Theoretical implications
Our study makes three theoretical contributions. First, we show that information manipulation theory is able to explain the consequences of the application of dark patterns on customer behavior. In particular, by considering the attributes of dark patterns defined by Mathur et al. (2019), relevant theoretical and practical implications can be derived with the help of information manipulation theory. This theory enables researchers to differentiate the consequences of various dark patterns in relation to violation of the four communication maxims. The results of our data analysis suggest that covert dark patterns have lower negative consequences compared to non-covert dark patterns. Thus, the introduction of information manipulation theory extends existing research on dark patterns (Mathur et al., 2019; Voigt et al., 2021) by grounding dark patterns in a broader theory of manipulative communication (i.e. information manipulation theory). This enables a more differentiated evaluation of dark patterns. Thus, we show that information manipulation theory can be applied to organizational communication in digital retail contexts. This increases the theory’s external validity and scope and opens opportunities for theorization in contexts other than interpersonal communication.

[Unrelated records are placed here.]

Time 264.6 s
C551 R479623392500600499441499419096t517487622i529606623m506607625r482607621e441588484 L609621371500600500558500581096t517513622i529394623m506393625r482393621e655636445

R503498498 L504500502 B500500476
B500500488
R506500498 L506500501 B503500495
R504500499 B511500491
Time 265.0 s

Second, by empirically testing information manipulation theory in the context of dark patterns, we advance knowledge on the consequences of dark patterns and add to existing literature by empirically testing mechanisms underlying consequences of dark patterns. In this regard, we find evidence that the consequences of using dark patterns may depend, on the one hand, on the aggressiveness of the dark patterns (Luguri and Strahilevitz, 2021) and, on the other, on the prevalence or prominence of the dark patterns, which could result in the aforementioned habituation effect. Thus, habituation and aggressiveness might be useful additional constructs for theorizing on dark patterns in marketing research building on information manipulation theory (McCornack, 1992).
Third, the results of this paper contribute to both theory development and improving the theoretical understanding of dark patterns through the identification of a habituation effect, which represents an empirical basis for further developing information manipulation theory from a static structural theory to a dynamic process theory.

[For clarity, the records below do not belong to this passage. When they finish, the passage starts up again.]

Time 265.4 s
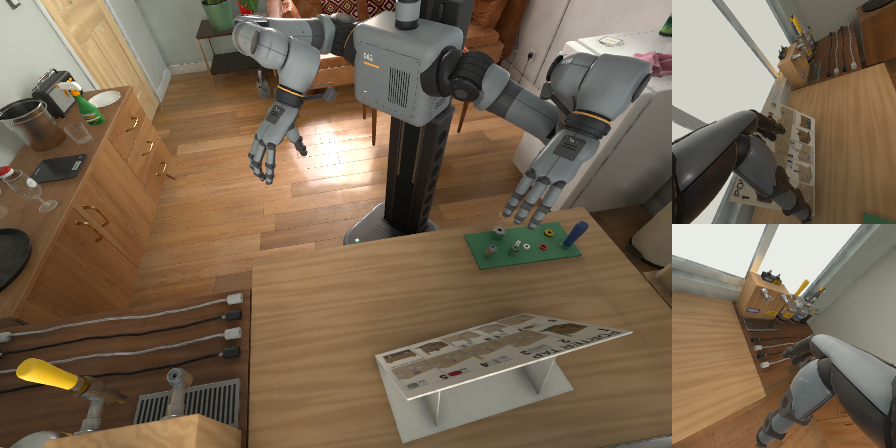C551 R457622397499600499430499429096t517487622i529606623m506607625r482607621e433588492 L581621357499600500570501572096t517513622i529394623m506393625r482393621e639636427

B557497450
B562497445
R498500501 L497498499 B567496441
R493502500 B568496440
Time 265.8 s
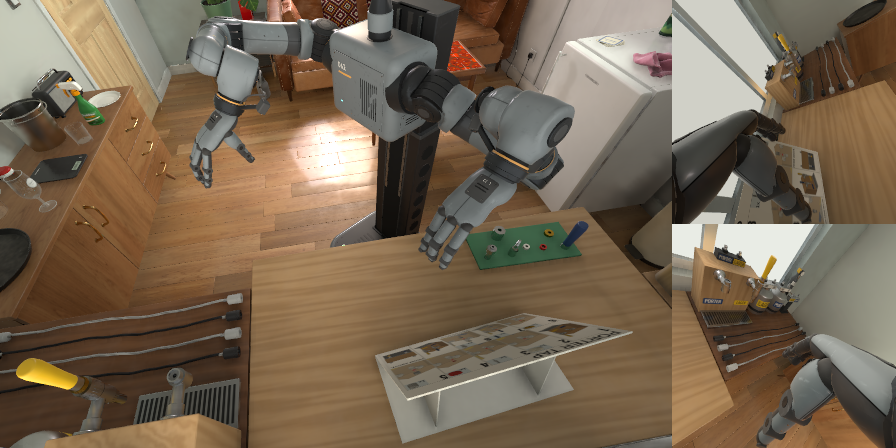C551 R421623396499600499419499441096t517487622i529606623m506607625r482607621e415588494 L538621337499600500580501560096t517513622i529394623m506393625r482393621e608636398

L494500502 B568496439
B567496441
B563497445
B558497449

Overall, this paper contributes to a differentiated, theory-driven understanding of perceptions of dark patterns and corresponding consequences.
Managerial implications
Our study reveals how using dark patterns can violate the communication maxims introduced by Grice (1989) and the impact this has on relevant marketing constructs. Our data show that applying sneak-into-basket (alone or in combination with scarcity) negatively impacts all four communication maxims. Interestingly, the use of scarcity only violates the quantity and relevance maxims. This suggests that participants perceive a scarcity claim as a violation of both the quantity and the relevance maxims. This perception arises, potentially, from the belief that messages regarding low stock and high demand provide excessive information. These findings indicate that such messages do not necessarily result in positive outcomes for the organization. However, Barton et al.’s (2022) meta-analysis reported primarily positive effects of scarcity claims from the organization’s perspective. This discrepancy could be attributed to the limited information provided to participants in our scenario, who lacked details such as delivery time and product care instructions. Consequently, these claims might be perceived as irrelevant, leading to a perceived violation of the relevance maxim. Therefore, if retailers offer limited information, then any details provided should be highly relevant for the customers’ decision-making processes, as it is vital to deliver clear information. In contrast, when presenting ample information, less pertinent details like scarcity claims can be included without violating the relevance maxim.

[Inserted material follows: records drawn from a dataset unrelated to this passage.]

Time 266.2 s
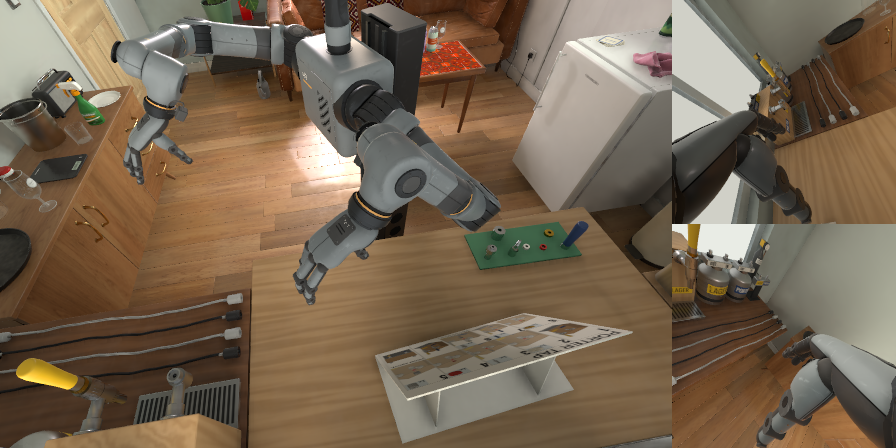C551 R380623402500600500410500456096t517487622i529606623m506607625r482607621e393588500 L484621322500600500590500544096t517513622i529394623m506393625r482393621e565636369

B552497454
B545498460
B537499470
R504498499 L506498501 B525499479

As mentioned above, the quantity maxim refers to the amount of information, which should be adequate for the aim of the communication. To avoid negative outcomes that result from the violation of this maxim, online retailers should communicate scarcity claims as clearly and as accessibly as possible. To avoid violating the relevance maxim, online retailers should seek to ensure that customers perceive the information presented as pertinent. To be able to evaluate what information is relevant to the customer, marketing managers should apply pretests to assess how customers perceive different user interface designs before full implementation. This will also allow marketing managers to refine the clarity of information and, thus, reduce possible violations of both the relevance and clarity communication maxims.
Further, in contrast to our theorizing, scarcity does not violate the quality and clarity maxims. We surmise that this could be because of a “habituation effect”: scarcity is highly prevalent as a tactic (Mathur et al., 2019), so online shoppers could be more familiar with this dark pattern and, therefore, do not considering noteworthy. Likewise, the lower use of sneaking (Mathur et al., 2019) could explain why it has a more negative effect on perceived violations of the communication maxims. Moreover, these two dark patterns differ in nature, which could also explain their different effects. As scarcity does not affect the clarity and quality of information, it can be assumed that people appreciate the information under certain circumstances and do not expect any disadvantage from it. This is different for sneaking, because adding a premium shipping charge to the customer’s cart, for example, results in direct financial disadvantages. This “aggressiveness” (Luguri and Strahilevitz, 2021) is likely to trigger negative emotions. Therefore, online retail managers should especially evaluate the aggressiveness of dark patterns and their usage frequency when considering using such patterns. In addition, customers’ experiences with dark patterns should be considered where data are available.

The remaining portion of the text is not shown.